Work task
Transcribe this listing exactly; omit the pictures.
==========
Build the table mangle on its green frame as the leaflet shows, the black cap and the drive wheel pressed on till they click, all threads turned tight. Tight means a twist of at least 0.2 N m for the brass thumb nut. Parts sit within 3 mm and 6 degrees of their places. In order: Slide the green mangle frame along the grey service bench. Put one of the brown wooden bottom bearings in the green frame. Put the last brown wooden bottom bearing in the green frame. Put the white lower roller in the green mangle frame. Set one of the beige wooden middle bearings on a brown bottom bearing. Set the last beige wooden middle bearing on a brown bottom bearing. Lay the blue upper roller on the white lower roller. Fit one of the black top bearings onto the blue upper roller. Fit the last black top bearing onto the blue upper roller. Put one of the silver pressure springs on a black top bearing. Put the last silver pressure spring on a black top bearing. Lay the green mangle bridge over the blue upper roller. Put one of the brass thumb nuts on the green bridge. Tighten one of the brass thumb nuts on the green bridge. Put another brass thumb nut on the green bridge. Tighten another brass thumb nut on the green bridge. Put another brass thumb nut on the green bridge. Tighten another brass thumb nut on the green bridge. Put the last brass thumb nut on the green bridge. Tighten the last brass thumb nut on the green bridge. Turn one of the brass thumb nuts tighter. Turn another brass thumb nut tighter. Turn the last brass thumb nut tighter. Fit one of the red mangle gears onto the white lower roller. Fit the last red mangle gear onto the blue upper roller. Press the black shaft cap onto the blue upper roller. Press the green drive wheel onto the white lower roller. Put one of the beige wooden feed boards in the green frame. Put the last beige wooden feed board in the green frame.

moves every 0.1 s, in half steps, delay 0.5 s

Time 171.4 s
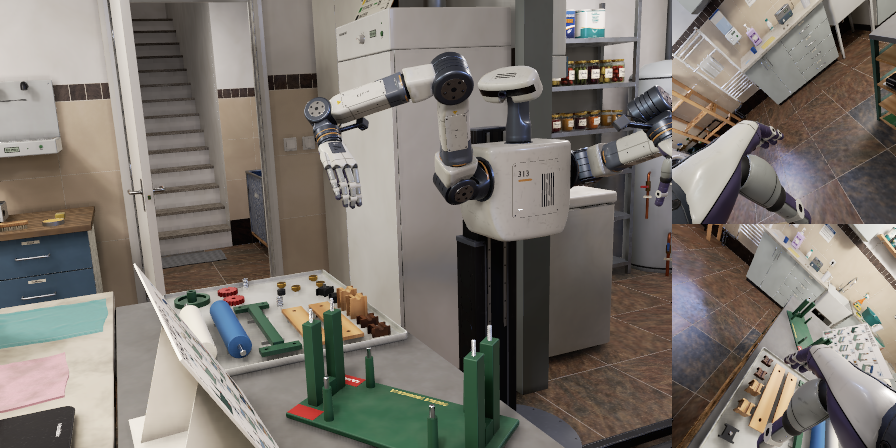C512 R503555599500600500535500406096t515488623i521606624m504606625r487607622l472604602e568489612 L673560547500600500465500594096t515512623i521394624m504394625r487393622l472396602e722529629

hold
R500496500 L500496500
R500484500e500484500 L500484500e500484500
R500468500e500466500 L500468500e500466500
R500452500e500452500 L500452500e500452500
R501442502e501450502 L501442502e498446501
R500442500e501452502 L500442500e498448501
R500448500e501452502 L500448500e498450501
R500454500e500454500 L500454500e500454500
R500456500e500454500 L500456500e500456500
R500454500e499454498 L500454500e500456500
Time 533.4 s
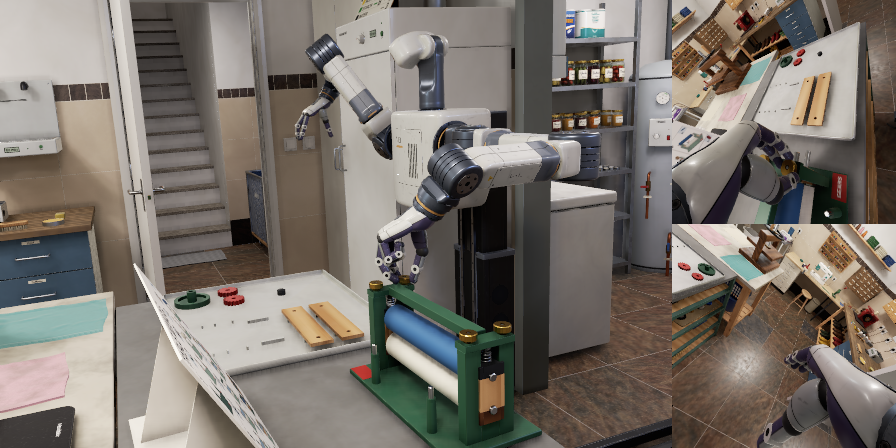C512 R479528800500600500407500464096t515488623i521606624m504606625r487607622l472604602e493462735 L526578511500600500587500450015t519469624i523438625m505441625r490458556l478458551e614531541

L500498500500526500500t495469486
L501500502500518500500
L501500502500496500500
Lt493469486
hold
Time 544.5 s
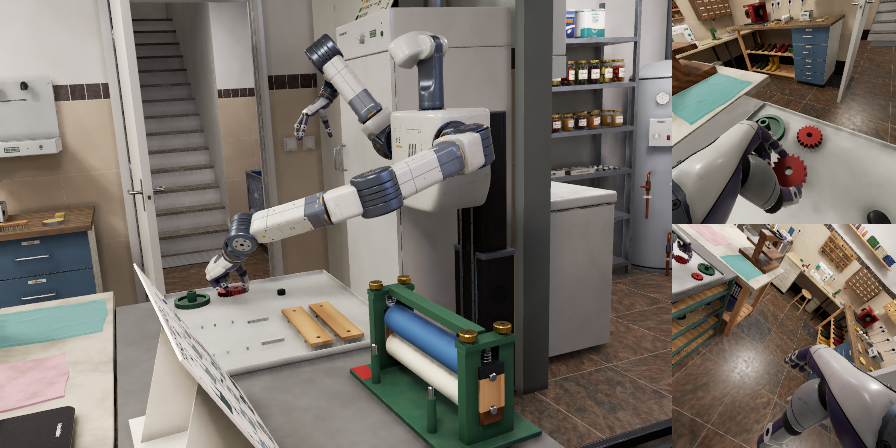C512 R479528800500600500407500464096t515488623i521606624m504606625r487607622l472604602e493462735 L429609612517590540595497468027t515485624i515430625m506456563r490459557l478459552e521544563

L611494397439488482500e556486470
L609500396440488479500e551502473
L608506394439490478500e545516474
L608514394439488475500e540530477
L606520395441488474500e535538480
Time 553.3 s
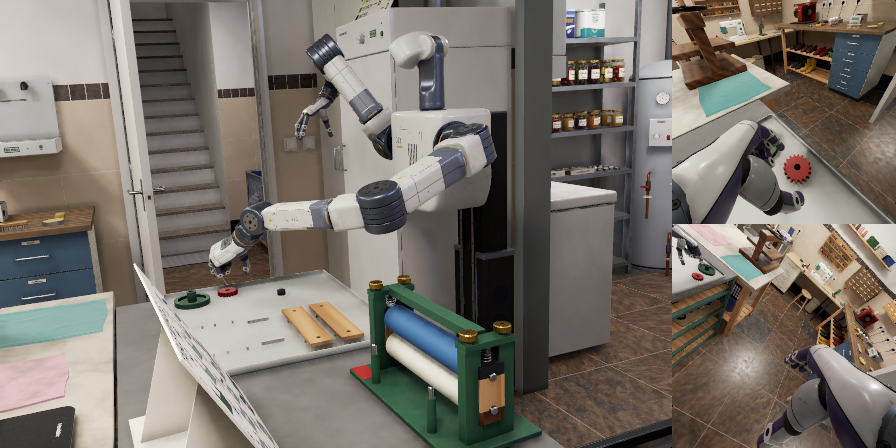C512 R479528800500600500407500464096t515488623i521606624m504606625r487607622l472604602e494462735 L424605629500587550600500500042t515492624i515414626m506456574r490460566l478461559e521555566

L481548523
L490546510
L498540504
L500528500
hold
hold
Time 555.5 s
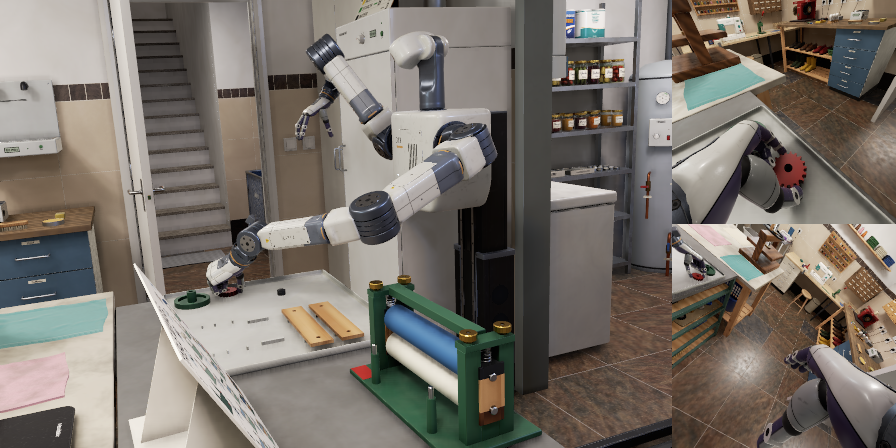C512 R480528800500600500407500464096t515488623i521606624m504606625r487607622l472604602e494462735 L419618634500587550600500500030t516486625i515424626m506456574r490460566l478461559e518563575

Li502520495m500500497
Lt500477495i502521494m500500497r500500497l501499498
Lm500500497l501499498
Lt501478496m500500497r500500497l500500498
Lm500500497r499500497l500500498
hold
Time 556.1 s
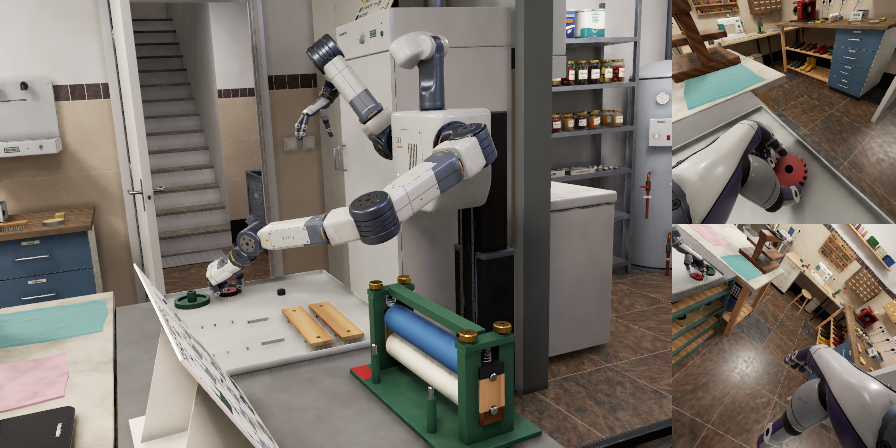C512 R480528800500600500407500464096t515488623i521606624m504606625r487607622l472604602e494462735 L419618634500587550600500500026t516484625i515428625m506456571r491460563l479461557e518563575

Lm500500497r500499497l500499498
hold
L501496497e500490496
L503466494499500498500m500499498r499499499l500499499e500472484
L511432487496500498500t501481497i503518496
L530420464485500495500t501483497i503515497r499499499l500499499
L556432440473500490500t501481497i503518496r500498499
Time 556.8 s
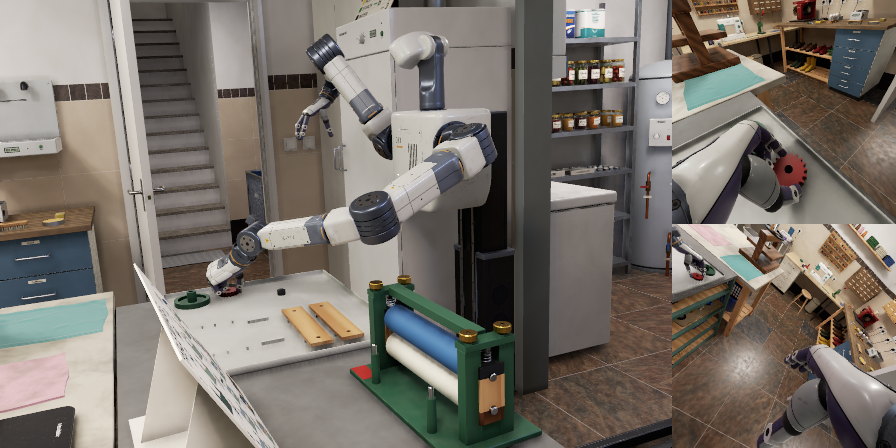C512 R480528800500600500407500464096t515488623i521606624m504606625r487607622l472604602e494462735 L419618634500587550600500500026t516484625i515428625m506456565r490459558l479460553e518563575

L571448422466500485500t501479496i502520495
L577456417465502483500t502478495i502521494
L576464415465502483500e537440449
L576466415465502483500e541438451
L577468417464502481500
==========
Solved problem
Build the table mangle on its green frame as the leaflet shows, the black cap and the drive wheel pressed on till they click, all threads turned tight. Tight means a twist of at least 0.2 N m for the brass thumb nut. Parts sit within 3 mm and 6 degrees of their places. In order: Slide the green mangle frame along the grey service bench. Put one of the brown wooden bottom bearings in the green frame. Put the last brown wooden bottom bearing in the green frame. Put the white lower roller in the green mangle frame. Set one of the beige wooden middle bearings on a brown bottom bearing. Set the last beige wooden middle bearing on a brown bottom bearing. Lay the blue upper roller on the white lower roller. Fit one of the black top bearings onto the blue upper roller. Fit the last black top bearing onto the blue upper roller. Put one of the silver pressure springs on a black top bearing. Put the last silver pressure spring on a black top bearing. Lay the green mangle bridge over the blue upper roller. Put one of the brass thumb nuts on the green bridge. Tighten one of the brass thumb nuts on the green bridge. Put another brass thumb nut on the green bridge. Tighten another brass thumb nut on the green bridge. Put another brass thumb nut on the green bridge. Tighten another brass thumb nut on the green bridge. Put the last brass thumb nut on the green bridge. Tighten the last brass thumb nut on the green bridge. Turn one of the brass thumb nuts tighter. Turn another brass thumb nut tighter. Turn the last brass thumb nut tighter. Fit one of the red mangle gears onto the white lower roller. Fit the last red mangle gear onto the blue upper roller. Press the black shaft cap onto the blue upper roller. Press the green drive wheel onto the white lower roller. Put one of the beige wooden feed boards in the green frame. Put the last beige wooden feed board in the green frame.

moves every 0.1 s, in half steps, delay 0.5 s

Time 171.4 s
C512 R503555599500600500535500406096t515488623i521606624m504606625r487607622l472604602e568489612 L673560547500600500465500594096t515512623i521394624m504394625r487393622l472396602e722529629

hold
R500496500 L500496500
R500484500e500484500 L500484500e500484500
R500468500e500466500 L500468500e500466500
R500452500e500452500 L500452500e500452500
R501442502e501450502 L501442502e498446501
R500442500e501452502 L500442500e498448501
R500448500e501452502 L500448500e498450501
R500454500e500454500 L500454500e500454500
R500456500e500454500 L500456500e500456500
R500454500e499454498 L500454500e500456500
Time 533.4 s
C512 R479528800500600500407500464096t515488623i521606624m504606625r487607622l472604602e493462735 L526578511500600500587500450015t519469624i523438625m505441625r490458556l478458551e614531541

L500498500500526500500t495469486
L501500502500518500500
L501500502500496500500
Lt493469486
hold
Time 544.5 s
C512 R479528800500600500407500464096t515488623i521606624m504606625r487607622l472604602e493462735 L429609612517590540595497468027t515485624i515430625m506456563r490459557l478459552e521544563

L611494397439488482500e556486470
L609500396440488479500e551502473
L608506394439490478500e545516474
L608514394439488475500e540530477
L606520395441488474500e535538480
Time 553.3 s
C512 R479528800500600500407500464096t515488623i521606624m504606625r487607622l472604602e494462735 L424605629500587550600500500042t515492624i515414626m506456574r490460566l478461559e521555566

L481548523
L490546510
L498540504
L500528500
hold
hold
Time 555.5 s
C512 R480528800500600500407500464096t515488623i521606624m504606625r487607622l472604602e494462735 L419618634500587550600500500030t516486625i515424626m506456574r490460566l478461559e518563575

Li502520495m500500497
Lt500477495i502521494m500500497r500500497l501499498
Lm500500497l501499498
Lt501478496m500500497r500500497l500500498
Lm500500497r499500497l500500498
hold
Time 556.1 s
C512 R480528800500600500407500464096t515488623i521606624m504606625r487607622l472604602e494462735 L419618634500587550600500500026t516484625i515428625m506456571r491460563l479461557e518563575

Lm500500497r500499497l500499498
hold
L501496497e500490496
L503466494499500498500m500499498r499499499l500499499e500472484
L511432487496500498500t501481497i503518496
L530420464485500495500t501483497i503515497r499499499l500499499
L556432440473500490500t501481497i503518496r500498499
Time 556.8 s
C512 R480528800500600500407500464096t515488623i521606624m504606625r487607622l472604602e494462735 L419618634500587550600500500026t516484625i515428625m506456565r490459558l479460553e518563575

L571448422466500485500t501479496i502520495
L577456417465502483500t502478495i502521494
L576464415465502483500e537440449
L576466415465502483500e541438451
L577468417464502481500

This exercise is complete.